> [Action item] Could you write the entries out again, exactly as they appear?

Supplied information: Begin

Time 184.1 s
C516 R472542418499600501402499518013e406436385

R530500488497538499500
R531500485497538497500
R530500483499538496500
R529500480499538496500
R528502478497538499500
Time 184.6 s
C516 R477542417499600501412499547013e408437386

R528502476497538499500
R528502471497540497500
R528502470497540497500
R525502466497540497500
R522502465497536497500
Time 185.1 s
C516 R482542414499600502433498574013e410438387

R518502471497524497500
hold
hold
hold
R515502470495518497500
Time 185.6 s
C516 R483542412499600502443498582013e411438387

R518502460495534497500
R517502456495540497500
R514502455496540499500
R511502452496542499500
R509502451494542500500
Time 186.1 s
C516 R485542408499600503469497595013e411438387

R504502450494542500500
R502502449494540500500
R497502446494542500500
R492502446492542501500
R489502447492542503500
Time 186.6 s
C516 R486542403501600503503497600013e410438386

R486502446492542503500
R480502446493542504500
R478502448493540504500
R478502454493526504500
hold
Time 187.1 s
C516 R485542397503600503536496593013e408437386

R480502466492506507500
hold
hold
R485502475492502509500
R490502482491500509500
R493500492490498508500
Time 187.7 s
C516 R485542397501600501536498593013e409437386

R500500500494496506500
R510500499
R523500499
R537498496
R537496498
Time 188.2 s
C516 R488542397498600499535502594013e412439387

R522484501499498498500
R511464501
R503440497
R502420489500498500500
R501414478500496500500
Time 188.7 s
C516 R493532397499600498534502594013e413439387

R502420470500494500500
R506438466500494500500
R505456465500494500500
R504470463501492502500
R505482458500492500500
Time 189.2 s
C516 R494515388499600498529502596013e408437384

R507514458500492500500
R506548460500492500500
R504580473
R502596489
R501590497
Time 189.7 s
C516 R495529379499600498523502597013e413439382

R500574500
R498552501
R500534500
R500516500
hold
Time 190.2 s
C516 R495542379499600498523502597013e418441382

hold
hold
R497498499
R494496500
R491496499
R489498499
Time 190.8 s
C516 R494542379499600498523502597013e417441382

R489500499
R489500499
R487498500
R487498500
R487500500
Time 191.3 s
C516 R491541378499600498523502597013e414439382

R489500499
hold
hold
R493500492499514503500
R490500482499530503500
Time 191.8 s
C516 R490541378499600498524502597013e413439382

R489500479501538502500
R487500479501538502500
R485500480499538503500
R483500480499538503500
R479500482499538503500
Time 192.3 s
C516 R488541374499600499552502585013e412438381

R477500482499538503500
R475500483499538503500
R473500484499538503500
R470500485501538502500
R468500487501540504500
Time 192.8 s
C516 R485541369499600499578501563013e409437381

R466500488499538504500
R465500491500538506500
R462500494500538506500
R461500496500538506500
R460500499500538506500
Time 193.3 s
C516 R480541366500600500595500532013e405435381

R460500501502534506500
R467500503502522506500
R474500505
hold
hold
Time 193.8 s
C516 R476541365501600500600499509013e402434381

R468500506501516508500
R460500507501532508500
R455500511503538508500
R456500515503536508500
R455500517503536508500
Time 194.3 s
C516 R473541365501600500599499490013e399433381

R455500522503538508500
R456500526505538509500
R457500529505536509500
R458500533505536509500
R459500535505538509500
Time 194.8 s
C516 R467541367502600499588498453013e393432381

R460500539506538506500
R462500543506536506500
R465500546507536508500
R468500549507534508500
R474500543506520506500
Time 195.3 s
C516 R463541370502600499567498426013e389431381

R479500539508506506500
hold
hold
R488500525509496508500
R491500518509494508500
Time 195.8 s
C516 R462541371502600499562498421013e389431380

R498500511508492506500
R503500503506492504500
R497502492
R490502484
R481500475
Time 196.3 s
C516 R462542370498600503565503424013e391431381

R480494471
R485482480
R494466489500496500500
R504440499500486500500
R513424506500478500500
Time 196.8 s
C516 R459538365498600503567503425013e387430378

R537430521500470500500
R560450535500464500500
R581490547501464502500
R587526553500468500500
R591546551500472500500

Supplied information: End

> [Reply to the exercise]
Time 184.1 s
C516 R472542418499600501402499518013e406436385

R530500488497538499500
R531500485497538497500
R530500483499538496500
R529500480499538496500
R528502478497538499500
Time 184.6 s
C516 R477542417499600501412499547013e408437386

R528502476497538499500
R528502471497540497500
R528502470497540497500
R525502466497540497500
R522502465497536497500
Time 185.1 s
C516 R482542414499600502433498574013e410438387

R518502471497524497500
hold
hold
hold
R515502470495518497500
Time 185.6 s
C516 R483542412499600502443498582013e411438387

R518502460495534497500
R517502456495540497500
R514502455496540499500
R511502452496542499500
R509502451494542500500
Time 186.1 s
C516 R485542408499600503469497595013e411438387

R504502450494542500500
R502502449494540500500
R497502446494542500500
R492502446492542501500
R489502447492542503500
Time 186.6 s
C516 R486542403501600503503497600013e410438386

R486502446492542503500
R480502446493542504500
R478502448493540504500
R478502454493526504500
hold
Time 187.1 s
C516 R485542397503600503536496593013e408437386

R480502466492506507500
hold
hold
R485502475492502509500
R490502482491500509500
R493500492490498508500
Time 187.7 s
C516 R485542397501600501536498593013e409437386

R500500500494496506500
R510500499
R523500499
R537498496
R537496498
Time 188.2 s
C516 R488542397498600499535502594013e412439387

R522484501499498498500
R511464501
R503440497
R502420489500498500500
R501414478500496500500
Time 188.7 s
C516 R493532397499600498534502594013e413439387

R502420470500494500500
R506438466500494500500
R505456465500494500500
R504470463501492502500
R505482458500492500500
Time 189.2 s
C516 R494515388499600498529502596013e408437384

R507514458500492500500
R506548460500492500500
R504580473
R502596489
R501590497
Time 189.7 s
C516 R495529379499600498523502597013e413439382

R500574500
R498552501
R500534500
R500516500
hold
Time 190.2 s
C516 R495542379499600498523502597013e418441382

hold
hold
R497498499
R494496500
R491496499
R489498499
Time 190.8 s
C516 R494542379499600498523502597013e417441382

R489500499
R489500499
R487498500
R487498500
R487500500
Time 191.3 s
C516 R491541378499600498523502597013e414439382

R489500499
hold
hold
R493500492499514503500
R490500482499530503500
Time 191.8 s
C516 R490541378499600498524502597013e413439382

R489500479501538502500
R487500479501538502500
R485500480499538503500
R483500480499538503500
R479500482499538503500
Time 192.3 s
C516 R488541374499600499552502585013e412438381

R477500482499538503500
R475500483499538503500
R473500484499538503500
R470500485501538502500
R468500487501540504500
Time 192.8 s
C516 R485541369499600499578501563013e409437381

R466500488499538504500
R465500491500538506500
R462500494500538506500
R461500496500538506500
R460500499500538506500
Time 193.3 s
C516 R480541366500600500595500532013e405435381

R460500501502534506500
R467500503502522506500
R474500505
hold
hold
Time 193.8 s
C516 R476541365501600500600499509013e402434381

R468500506501516508500
R460500507501532508500
R455500511503538508500
R456500515503536508500
R455500517503536508500
Time 194.3 s
C516 R473541365501600500599499490013e399433381

R455500522503538508500
R456500526505538509500
R457500529505536509500
R458500533505536509500
R459500535505538509500
Time 194.8 s
C516 R467541367502600499588498453013e393432381

R460500539506538506500
R462500543506536506500
R465500546507536508500
R468500549507534508500
R474500543506520506500
Time 195.3 s
C516 R463541370502600499567498426013e389431381

R479500539508506506500
hold
hold
R488500525509496508500
R491500518509494508500
Time 195.8 s
C516 R462541371502600499562498421013e389431380

R498500511508492506500
R503500503506492504500
R497502492
R490502484
R481500475
Time 196.3 s
C516 R462542370498600503565503424013e391431381

R480494471
R485482480
R494466489500496500500
R504440499500486500500
R513424506500478500500
Time 196.8 s
C516 R459538365498600503567503425013e387430378

R537430521500470500500
R560450535500464500500
R581490547501464502500
R587526553500468500500
R591546551500472500500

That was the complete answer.